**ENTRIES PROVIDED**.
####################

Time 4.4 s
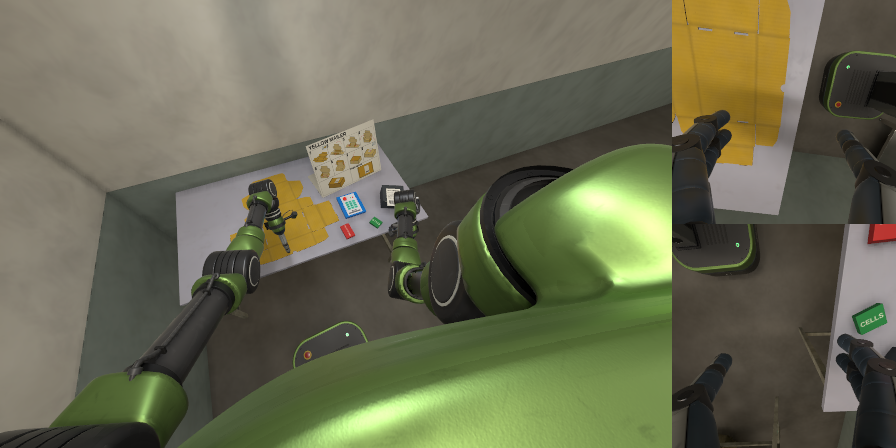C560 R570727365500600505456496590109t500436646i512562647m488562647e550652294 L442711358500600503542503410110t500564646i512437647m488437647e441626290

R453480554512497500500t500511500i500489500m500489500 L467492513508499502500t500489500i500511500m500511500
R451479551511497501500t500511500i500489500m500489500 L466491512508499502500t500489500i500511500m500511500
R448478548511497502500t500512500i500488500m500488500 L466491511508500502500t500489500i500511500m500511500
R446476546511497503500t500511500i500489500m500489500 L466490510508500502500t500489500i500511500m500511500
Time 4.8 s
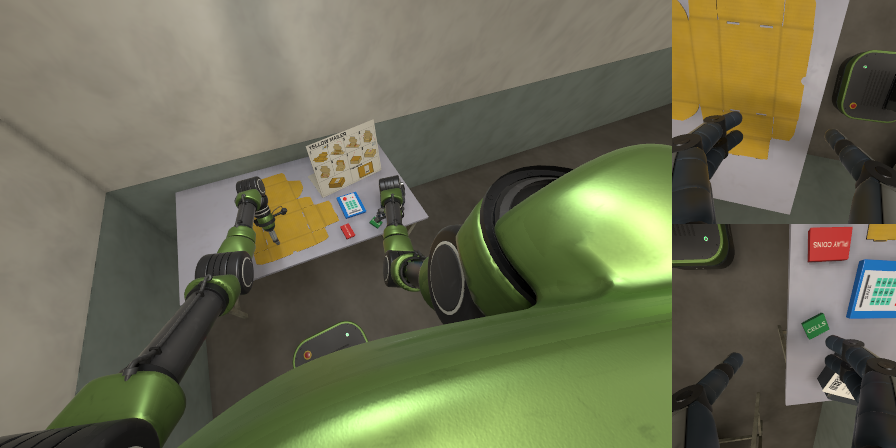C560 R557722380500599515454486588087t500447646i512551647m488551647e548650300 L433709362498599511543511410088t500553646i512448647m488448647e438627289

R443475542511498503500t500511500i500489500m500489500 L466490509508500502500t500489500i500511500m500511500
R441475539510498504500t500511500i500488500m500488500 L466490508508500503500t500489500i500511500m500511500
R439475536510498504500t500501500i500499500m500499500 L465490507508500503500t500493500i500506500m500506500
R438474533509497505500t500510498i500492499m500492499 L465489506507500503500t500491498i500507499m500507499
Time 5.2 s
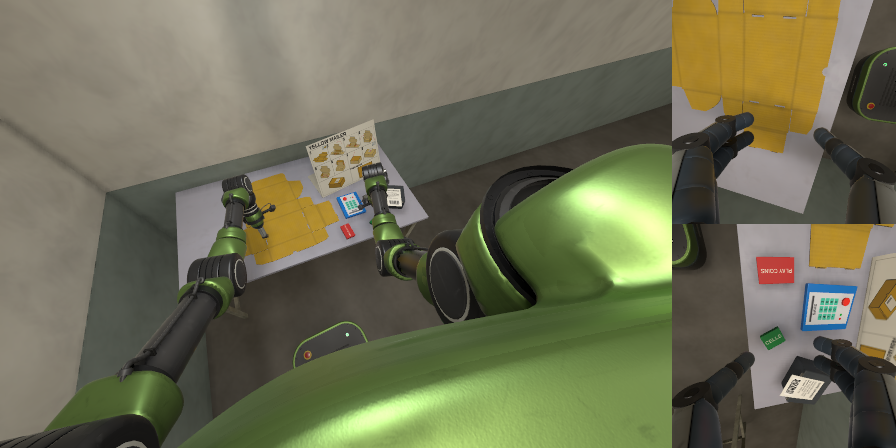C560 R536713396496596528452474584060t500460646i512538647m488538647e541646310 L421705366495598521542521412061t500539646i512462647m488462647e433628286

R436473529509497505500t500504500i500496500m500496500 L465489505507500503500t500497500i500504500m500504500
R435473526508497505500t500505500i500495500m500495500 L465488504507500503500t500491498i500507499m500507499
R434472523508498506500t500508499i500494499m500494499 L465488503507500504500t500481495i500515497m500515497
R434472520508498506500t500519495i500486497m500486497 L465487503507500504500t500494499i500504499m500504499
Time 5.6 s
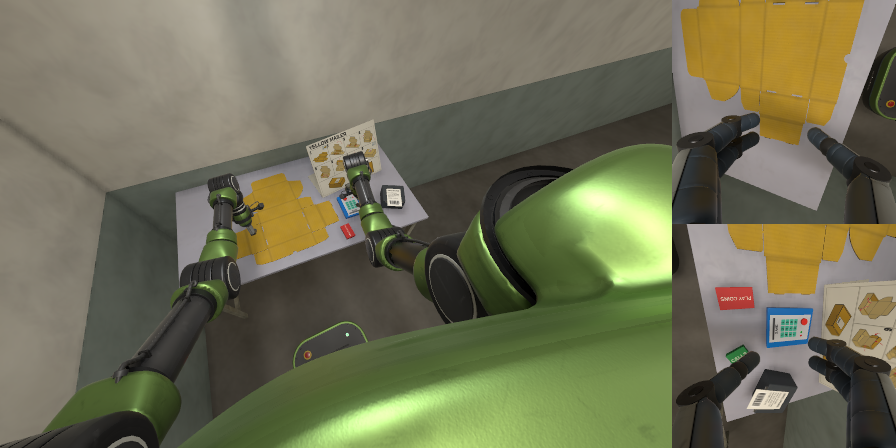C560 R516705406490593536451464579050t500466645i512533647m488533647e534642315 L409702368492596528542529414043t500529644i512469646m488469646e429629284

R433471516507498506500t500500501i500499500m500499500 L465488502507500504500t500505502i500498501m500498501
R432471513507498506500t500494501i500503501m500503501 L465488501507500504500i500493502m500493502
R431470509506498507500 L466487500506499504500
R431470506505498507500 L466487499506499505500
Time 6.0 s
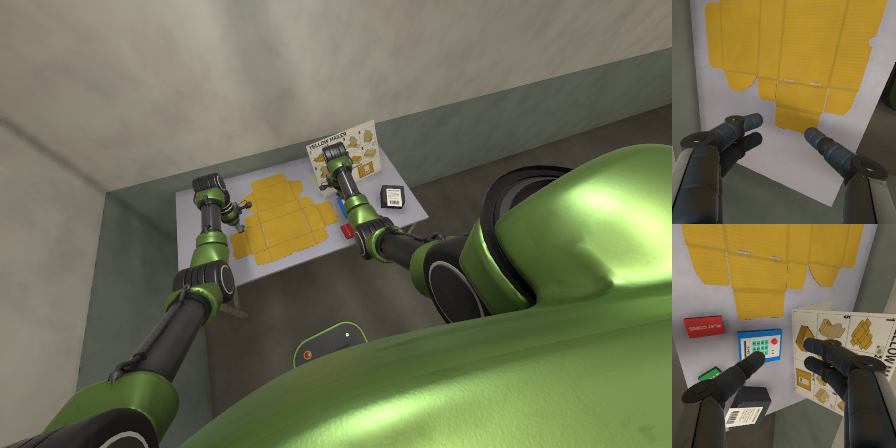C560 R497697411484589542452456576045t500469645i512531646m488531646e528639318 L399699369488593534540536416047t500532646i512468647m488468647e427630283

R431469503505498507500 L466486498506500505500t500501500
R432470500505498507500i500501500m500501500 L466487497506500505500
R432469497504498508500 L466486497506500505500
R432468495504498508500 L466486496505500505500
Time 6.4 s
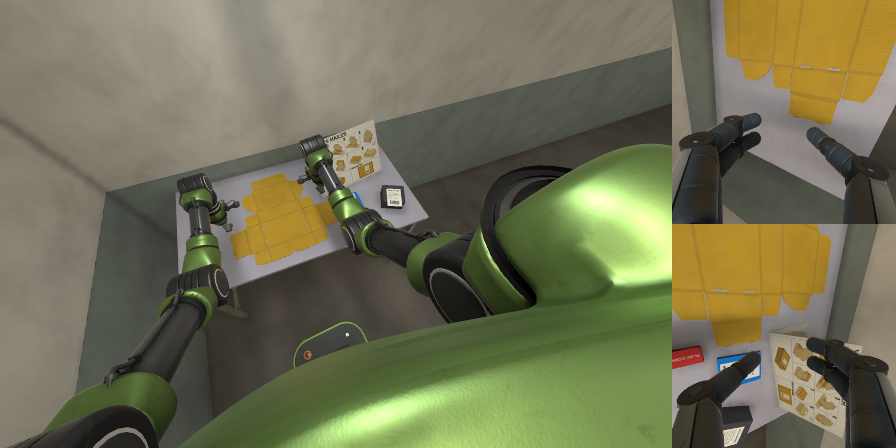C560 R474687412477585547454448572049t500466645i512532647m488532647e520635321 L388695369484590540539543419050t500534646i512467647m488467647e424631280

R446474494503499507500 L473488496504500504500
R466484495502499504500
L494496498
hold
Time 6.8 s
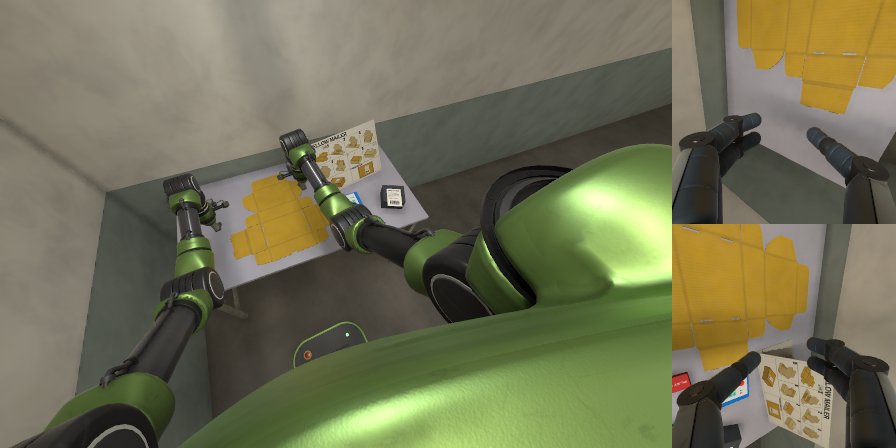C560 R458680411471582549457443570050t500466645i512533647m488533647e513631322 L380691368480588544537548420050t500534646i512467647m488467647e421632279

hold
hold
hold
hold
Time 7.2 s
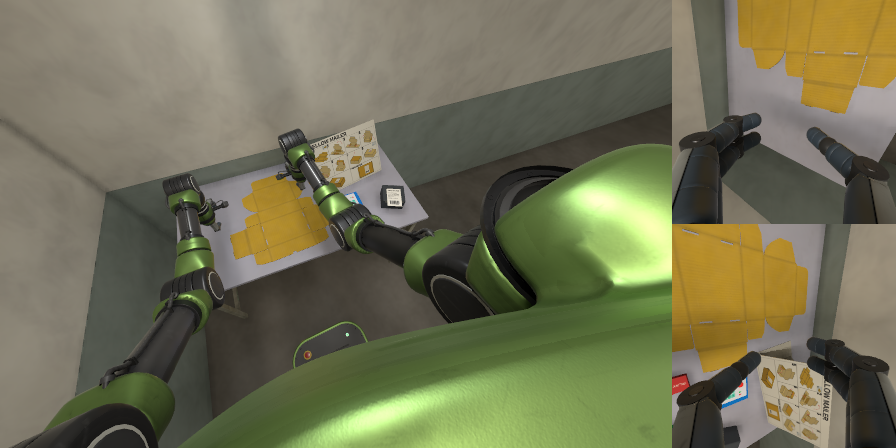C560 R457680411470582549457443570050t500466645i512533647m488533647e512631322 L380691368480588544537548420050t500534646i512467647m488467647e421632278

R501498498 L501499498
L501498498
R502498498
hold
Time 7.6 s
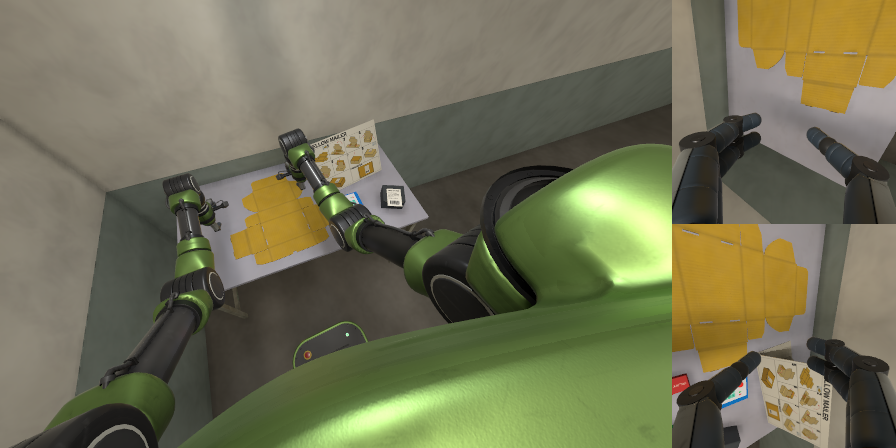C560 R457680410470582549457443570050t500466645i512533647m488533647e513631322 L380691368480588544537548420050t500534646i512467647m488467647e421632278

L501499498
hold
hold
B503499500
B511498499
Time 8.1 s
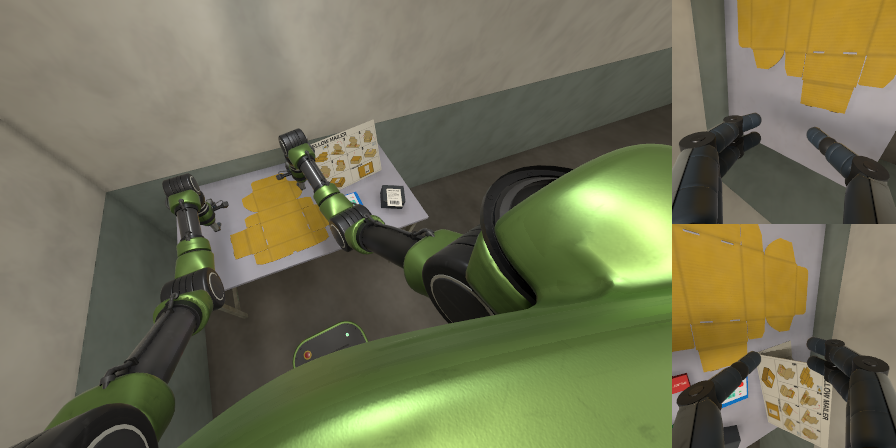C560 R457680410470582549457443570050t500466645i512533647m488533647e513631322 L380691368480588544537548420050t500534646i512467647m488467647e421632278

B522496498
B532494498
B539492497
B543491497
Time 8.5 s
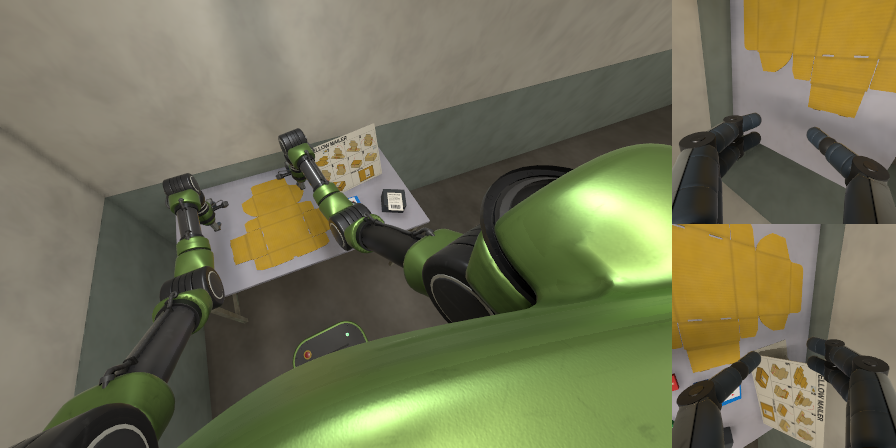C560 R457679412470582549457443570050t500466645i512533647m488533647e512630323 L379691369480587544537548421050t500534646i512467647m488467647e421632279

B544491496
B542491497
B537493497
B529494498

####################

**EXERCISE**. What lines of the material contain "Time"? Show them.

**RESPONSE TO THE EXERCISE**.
Time 4.4 s
Time 4.8 s
Time 5.2 s
Time 5.6 s
Time 6.0 s
Time 6.4 s
Time 6.8 s
Time 7.2 s
Time 7.6 s
Time 8.1 s
Time 8.5 s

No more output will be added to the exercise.